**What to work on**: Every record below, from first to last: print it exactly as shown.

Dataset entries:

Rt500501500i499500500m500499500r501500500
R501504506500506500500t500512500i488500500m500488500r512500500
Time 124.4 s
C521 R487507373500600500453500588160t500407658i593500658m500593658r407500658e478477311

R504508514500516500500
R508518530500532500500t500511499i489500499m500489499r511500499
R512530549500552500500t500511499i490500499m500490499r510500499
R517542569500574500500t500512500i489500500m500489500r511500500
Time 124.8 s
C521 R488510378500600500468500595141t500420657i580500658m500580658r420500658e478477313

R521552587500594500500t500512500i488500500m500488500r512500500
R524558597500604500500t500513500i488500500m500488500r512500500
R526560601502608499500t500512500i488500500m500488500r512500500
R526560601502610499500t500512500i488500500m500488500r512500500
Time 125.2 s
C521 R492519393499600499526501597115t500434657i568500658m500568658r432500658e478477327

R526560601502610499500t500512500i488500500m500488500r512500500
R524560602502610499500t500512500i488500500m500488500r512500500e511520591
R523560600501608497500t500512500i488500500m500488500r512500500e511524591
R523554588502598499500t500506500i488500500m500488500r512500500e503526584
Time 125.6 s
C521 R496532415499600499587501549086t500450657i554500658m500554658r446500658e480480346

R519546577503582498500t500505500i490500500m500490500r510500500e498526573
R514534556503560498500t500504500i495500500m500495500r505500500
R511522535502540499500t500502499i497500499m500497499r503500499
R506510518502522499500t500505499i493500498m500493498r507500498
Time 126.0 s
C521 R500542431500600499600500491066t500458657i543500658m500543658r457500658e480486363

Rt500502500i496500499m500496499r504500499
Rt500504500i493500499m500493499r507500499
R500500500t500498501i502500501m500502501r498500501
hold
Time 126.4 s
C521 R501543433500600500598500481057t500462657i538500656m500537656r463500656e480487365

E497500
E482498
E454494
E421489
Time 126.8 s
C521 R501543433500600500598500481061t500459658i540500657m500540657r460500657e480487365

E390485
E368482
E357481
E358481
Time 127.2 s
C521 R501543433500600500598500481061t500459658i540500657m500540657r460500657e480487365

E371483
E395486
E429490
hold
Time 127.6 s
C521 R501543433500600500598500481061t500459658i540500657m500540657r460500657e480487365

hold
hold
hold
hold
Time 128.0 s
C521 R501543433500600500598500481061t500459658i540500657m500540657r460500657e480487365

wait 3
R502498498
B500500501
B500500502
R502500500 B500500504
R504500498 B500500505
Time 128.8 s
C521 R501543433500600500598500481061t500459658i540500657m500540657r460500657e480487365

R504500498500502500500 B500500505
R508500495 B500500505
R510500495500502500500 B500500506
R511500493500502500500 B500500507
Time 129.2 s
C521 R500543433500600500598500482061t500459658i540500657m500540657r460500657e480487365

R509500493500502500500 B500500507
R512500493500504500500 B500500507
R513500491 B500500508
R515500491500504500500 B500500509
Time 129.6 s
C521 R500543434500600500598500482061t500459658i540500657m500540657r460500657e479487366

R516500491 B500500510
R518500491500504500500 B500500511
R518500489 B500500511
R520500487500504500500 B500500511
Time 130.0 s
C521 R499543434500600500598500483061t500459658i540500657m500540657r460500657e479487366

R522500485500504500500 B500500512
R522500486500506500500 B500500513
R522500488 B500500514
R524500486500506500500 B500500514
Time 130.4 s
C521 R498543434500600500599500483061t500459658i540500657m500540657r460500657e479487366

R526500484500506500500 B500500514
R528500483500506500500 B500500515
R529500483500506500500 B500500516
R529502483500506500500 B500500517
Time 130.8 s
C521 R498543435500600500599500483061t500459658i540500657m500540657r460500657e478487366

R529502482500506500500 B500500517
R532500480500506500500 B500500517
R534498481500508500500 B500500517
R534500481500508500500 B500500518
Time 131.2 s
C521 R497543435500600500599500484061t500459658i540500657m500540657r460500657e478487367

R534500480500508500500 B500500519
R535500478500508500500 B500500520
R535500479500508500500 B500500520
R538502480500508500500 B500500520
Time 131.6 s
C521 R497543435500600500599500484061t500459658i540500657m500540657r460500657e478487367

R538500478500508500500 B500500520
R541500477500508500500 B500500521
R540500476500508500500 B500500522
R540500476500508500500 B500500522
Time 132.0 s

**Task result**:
Rt500501500i499500500m500499500r501500500
R501504506500506500500t500512500i488500500m500488500r512500500
Time 124.4 s
C521 R487507373500600500453500588160t500407658i593500658m500593658r407500658e478477311

R504508514500516500500
R508518530500532500500t500511499i489500499m500489499r511500499
R512530549500552500500t500511499i490500499m500490499r510500499
R517542569500574500500t500512500i489500500m500489500r511500500
Time 124.8 s
C521 R488510378500600500468500595141t500420657i580500658m500580658r420500658e478477313

R521552587500594500500t500512500i488500500m500488500r512500500
R524558597500604500500t500513500i488500500m500488500r512500500
R526560601502608499500t500512500i488500500m500488500r512500500
R526560601502610499500t500512500i488500500m500488500r512500500
Time 125.2 s
C521 R492519393499600499526501597115t500434657i568500658m500568658r432500658e478477327

R526560601502610499500t500512500i488500500m500488500r512500500
R524560602502610499500t500512500i488500500m500488500r512500500e511520591
R523560600501608497500t500512500i488500500m500488500r512500500e511524591
R523554588502598499500t500506500i488500500m500488500r512500500e503526584
Time 125.6 s
C521 R496532415499600499587501549086t500450657i554500658m500554658r446500658e480480346

R519546577503582498500t500505500i490500500m500490500r510500500e498526573
R514534556503560498500t500504500i495500500m500495500r505500500
R511522535502540499500t500502499i497500499m500497499r503500499
R506510518502522499500t500505499i493500498m500493498r507500498
Time 126.0 s
C521 R500542431500600499600500491066t500458657i543500658m500543658r457500658e480486363

Rt500502500i496500499m500496499r504500499
Rt500504500i493500499m500493499r507500499
R500500500t500498501i502500501m500502501r498500501
hold
Time 126.4 s
C521 R501543433500600500598500481057t500462657i538500656m500537656r463500656e480487365

E497500
E482498
E454494
E421489
Time 126.8 s
C521 R501543433500600500598500481061t500459658i540500657m500540657r460500657e480487365

E390485
E368482
E357481
E358481
Time 127.2 s
C521 R501543433500600500598500481061t500459658i540500657m500540657r460500657e480487365

E371483
E395486
E429490
hold
Time 127.6 s
C521 R501543433500600500598500481061t500459658i540500657m500540657r460500657e480487365

hold
hold
hold
hold
Time 128.0 s
C521 R501543433500600500598500481061t500459658i540500657m500540657r460500657e480487365

wait 3
R502498498
B500500501
B500500502
R502500500 B500500504
R504500498 B500500505
Time 128.8 s
C521 R501543433500600500598500481061t500459658i540500657m500540657r460500657e480487365

R504500498500502500500 B500500505
R508500495 B500500505
R510500495500502500500 B500500506
R511500493500502500500 B500500507
Time 129.2 s
C521 R500543433500600500598500482061t500459658i540500657m500540657r460500657e480487365

R509500493500502500500 B500500507
R512500493500504500500 B500500507
R513500491 B500500508
R515500491500504500500 B500500509
Time 129.6 s
C521 R500543434500600500598500482061t500459658i540500657m500540657r460500657e479487366

R516500491 B500500510
R518500491500504500500 B500500511
R518500489 B500500511
R520500487500504500500 B500500511
Time 130.0 s
C521 R499543434500600500598500483061t500459658i540500657m500540657r460500657e479487366

R522500485500504500500 B500500512
R522500486500506500500 B500500513
R522500488 B500500514
R524500486500506500500 B500500514
Time 130.4 s
C521 R498543434500600500599500483061t500459658i540500657m500540657r460500657e479487366

R526500484500506500500 B500500514
R528500483500506500500 B500500515
R529500483500506500500 B500500516
R529502483500506500500 B500500517
Time 130.8 s
C521 R498543435500600500599500483061t500459658i540500657m500540657r460500657e478487366

R529502482500506500500 B500500517
R532500480500506500500 B500500517
R534498481500508500500 B500500517
R534500481500508500500 B500500518
Time 131.2 s
C521 R497543435500600500599500484061t500459658i540500657m500540657r460500657e478487367

R534500480500508500500 B500500519
R535500478500508500500 B500500520
R535500479500508500500 B500500520
R538502480500508500500 B500500520
Time 131.6 s
C521 R497543435500600500599500484061t500459658i540500657m500540657r460500657e478487367

R538500478500508500500 B500500520
R541500477500508500500 B500500521
R540500476500508500500 B500500522
R540500476500508500500 B500500522
Time 132.0 s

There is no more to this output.